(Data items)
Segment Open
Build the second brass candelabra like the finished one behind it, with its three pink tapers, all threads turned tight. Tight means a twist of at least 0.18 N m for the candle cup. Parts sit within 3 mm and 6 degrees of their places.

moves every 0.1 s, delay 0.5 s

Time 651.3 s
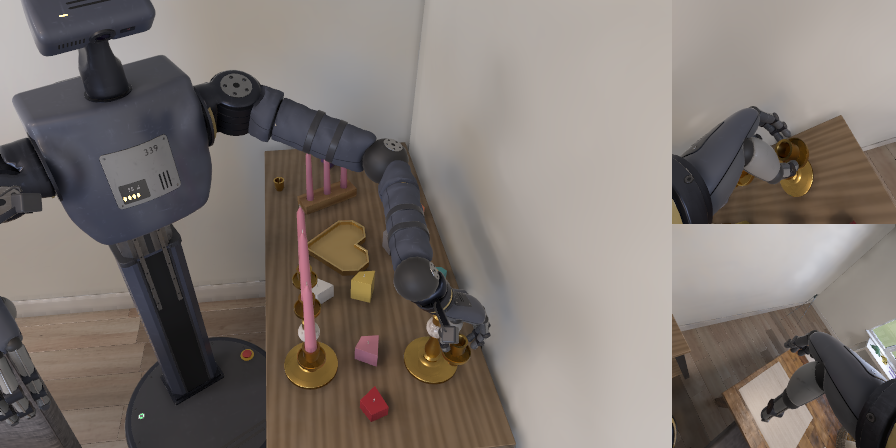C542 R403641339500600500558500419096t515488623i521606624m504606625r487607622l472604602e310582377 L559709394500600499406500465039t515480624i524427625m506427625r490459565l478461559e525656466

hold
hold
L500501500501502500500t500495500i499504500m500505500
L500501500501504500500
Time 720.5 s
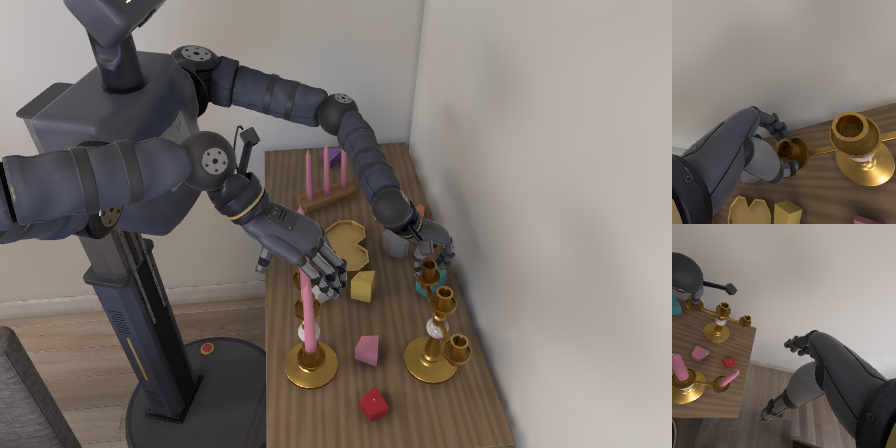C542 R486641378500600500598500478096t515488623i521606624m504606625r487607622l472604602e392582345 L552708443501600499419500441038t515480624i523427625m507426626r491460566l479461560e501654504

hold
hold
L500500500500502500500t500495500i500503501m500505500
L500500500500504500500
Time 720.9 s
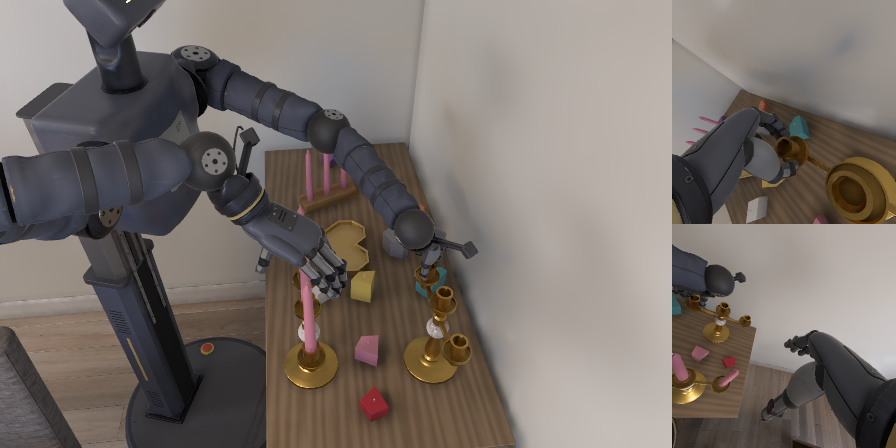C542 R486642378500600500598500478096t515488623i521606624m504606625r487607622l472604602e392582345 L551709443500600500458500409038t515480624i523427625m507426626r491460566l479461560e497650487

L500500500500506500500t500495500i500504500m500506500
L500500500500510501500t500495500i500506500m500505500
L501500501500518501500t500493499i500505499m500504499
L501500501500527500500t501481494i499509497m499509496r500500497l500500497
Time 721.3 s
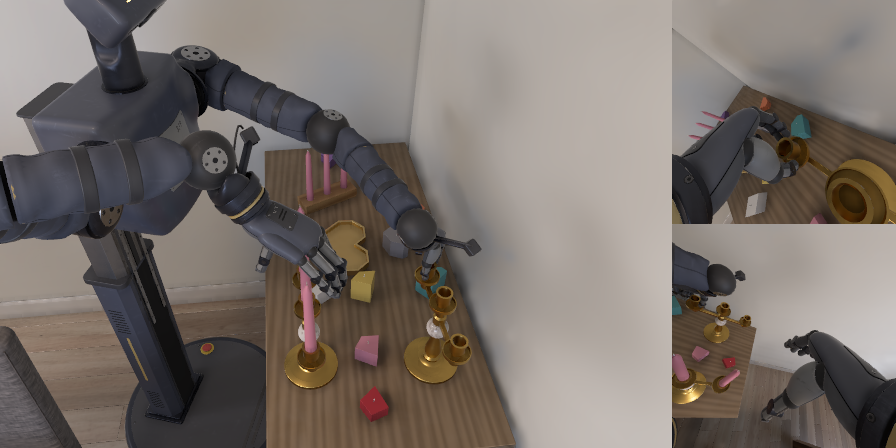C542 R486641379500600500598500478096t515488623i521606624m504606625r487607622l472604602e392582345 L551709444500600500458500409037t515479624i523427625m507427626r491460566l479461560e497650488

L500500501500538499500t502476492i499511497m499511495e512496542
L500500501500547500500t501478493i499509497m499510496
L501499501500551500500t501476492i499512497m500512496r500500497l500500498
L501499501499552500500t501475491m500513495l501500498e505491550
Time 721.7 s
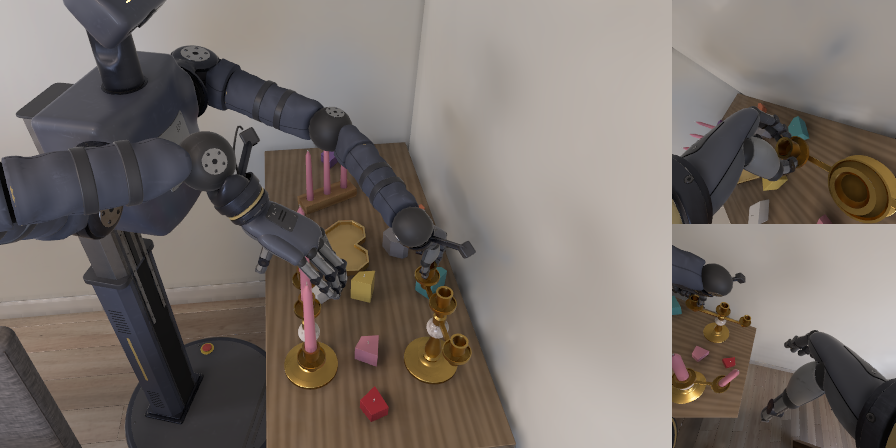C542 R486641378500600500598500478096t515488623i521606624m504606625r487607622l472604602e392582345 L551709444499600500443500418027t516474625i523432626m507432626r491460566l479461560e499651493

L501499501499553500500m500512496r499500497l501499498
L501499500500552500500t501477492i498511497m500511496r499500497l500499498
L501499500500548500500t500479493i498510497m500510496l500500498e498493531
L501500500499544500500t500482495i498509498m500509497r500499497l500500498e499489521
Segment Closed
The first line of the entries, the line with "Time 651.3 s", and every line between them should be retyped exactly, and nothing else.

Build the second brass candelabra like the finished one behind it, with its three pink tapers, all threads turned tight. Tight means a twist of at least 0.18 N m for the candle cup. Parts sit within 3 mm and 6 degrees of their places.

moves every 0.1 s, delay 0.5 s

Time 651.3 s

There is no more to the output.